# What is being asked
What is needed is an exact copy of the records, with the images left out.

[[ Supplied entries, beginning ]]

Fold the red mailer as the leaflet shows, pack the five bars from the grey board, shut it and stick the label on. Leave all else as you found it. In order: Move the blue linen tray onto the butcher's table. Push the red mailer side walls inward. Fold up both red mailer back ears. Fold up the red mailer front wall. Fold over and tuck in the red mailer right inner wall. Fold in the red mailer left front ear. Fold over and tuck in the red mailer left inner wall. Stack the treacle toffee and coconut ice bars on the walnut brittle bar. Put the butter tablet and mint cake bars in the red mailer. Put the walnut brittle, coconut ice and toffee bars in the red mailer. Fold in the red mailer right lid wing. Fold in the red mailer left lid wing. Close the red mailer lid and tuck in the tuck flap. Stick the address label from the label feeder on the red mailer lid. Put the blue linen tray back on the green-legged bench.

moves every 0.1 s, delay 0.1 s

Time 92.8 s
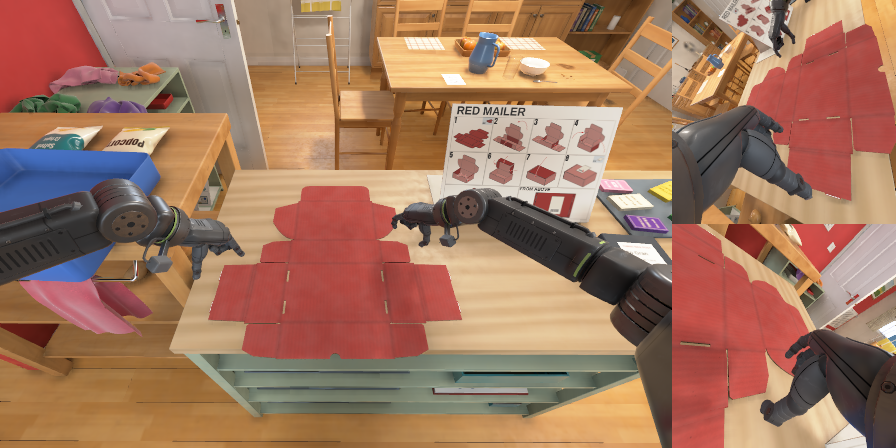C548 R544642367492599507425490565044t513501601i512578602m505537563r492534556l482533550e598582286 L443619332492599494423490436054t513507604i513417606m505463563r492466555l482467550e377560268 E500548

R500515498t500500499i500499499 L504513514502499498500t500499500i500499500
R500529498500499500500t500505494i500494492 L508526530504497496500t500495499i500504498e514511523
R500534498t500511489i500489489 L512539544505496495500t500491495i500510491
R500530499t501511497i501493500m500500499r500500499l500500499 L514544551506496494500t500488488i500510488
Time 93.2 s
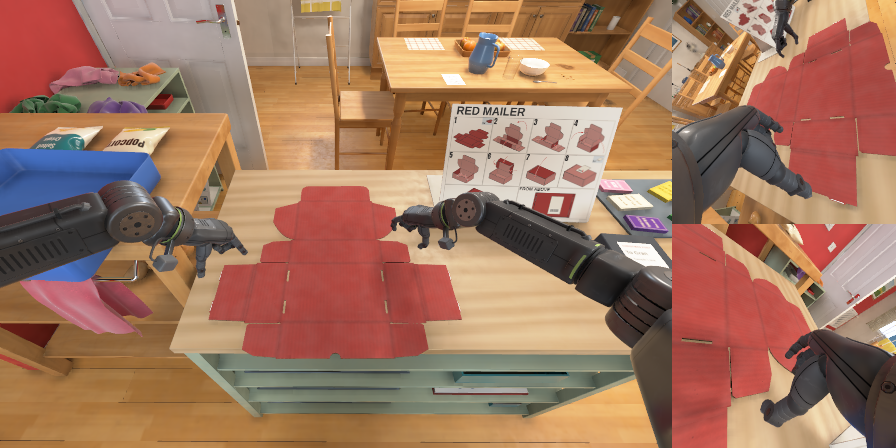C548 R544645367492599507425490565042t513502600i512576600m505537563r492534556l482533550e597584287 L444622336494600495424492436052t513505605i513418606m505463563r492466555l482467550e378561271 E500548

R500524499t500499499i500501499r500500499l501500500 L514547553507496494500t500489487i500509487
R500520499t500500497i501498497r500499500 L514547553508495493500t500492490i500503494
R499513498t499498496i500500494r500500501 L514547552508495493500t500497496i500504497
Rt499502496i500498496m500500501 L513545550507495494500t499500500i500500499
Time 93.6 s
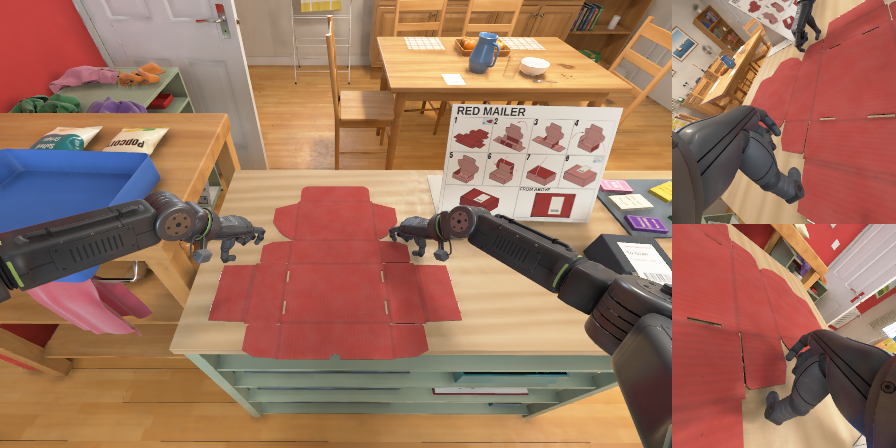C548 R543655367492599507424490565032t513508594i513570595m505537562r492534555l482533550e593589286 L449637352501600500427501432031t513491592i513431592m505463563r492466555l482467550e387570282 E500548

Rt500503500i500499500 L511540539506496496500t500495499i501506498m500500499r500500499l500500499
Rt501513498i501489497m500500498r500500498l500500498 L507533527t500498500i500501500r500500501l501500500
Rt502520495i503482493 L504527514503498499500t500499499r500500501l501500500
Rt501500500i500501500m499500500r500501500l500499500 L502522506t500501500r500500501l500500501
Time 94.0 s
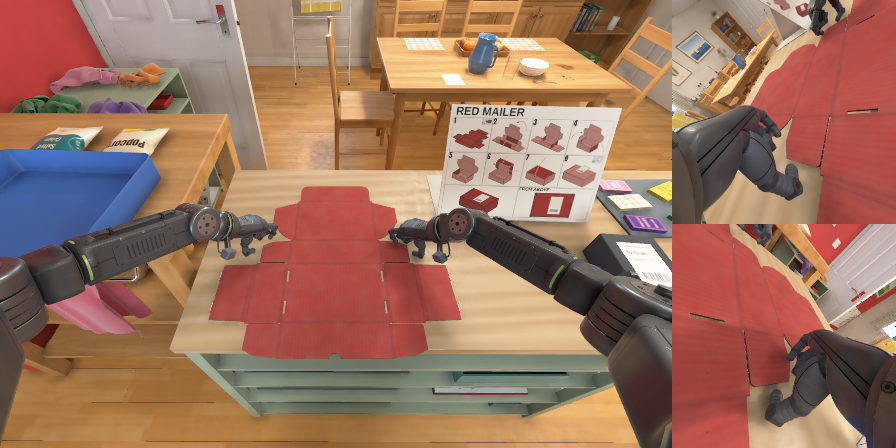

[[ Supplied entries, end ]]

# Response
Fold the red mailer as the leaflet shows, pack the five bars from the grey board, shut it and stick the label on. Leave all else as you found it. In order: Move the blue linen tray onto the butcher's table. Push the red mailer side walls inward. Fold up both red mailer back ears. Fold up the red mailer front wall. Fold over and tuck in the red mailer right inner wall. Fold in the red mailer left front ear. Fold over and tuck in the red mailer left inner wall. Stack the treacle toffee and coconut ice bars on the walnut brittle bar. Put the butter tablet and mint cake bars in the red mailer. Put the walnut brittle, coconut ice and toffee bars in the red mailer. Fold in the red mailer right lid wing. Fold in the red mailer left lid wing. Close the red mailer lid and tuck in the tuck flap. Stick the address label from the label feeder on the red mailer lid. Put the blue linen tray back on the green-legged bench.

moves every 0.1 s, delay 0.1 s

Time 92.8 s
C548 R544642367492599507425490565044t513501601i512578602m505537563r492534556l482533550e598582286 L443619332492599494423490436054t513507604i513417606m505463563r492466555l482467550e377560268 E500548

R500515498t500500499i500499499 L504513514502499498500t500499500i500499500
R500529498500499500500t500505494i500494492 L508526530504497496500t500495499i500504498e514511523
R500534498t500511489i500489489 L512539544505496495500t500491495i500510491
R500530499t501511497i501493500m500500499r500500499l500500499 L514544551506496494500t500488488i500510488
Time 93.2 s
C548 R544645367492599507425490565042t513502600i512576600m505537563r492534556l482533550e597584287 L444622336494600495424492436052t513505605i513418606m505463563r492466555l482467550e378561271 E500548

R500524499t500499499i500501499r500500499l501500500 L514547553507496494500t500489487i500509487
R500520499t500500497i501498497r500499500 L514547553508495493500t500492490i500503494
R499513498t499498496i500500494r500500501 L514547552508495493500t500497496i500504497
Rt499502496i500498496m500500501 L513545550507495494500t499500500i500500499
Time 93.6 s
C548 R543655367492599507424490565032t513508594i513570595m505537562r492534555l482533550e593589286 L449637352501600500427501432031t513491592i513431592m505463563r492466555l482467550e387570282 E500548

Rt500503500i500499500 L511540539506496496500t500495499i501506498m500500499r500500499l500500499
Rt501513498i501489497m500500498r500500498l500500498 L507533527t500498500i500501500r500500501l501500500
Rt502520495i503482493 L504527514503498499500t500499499r500500501l501500500
Rt501500500i500501500m499500500r500501500l500499500 L502522506t500501500r500500501l500500501
Time 94.0 s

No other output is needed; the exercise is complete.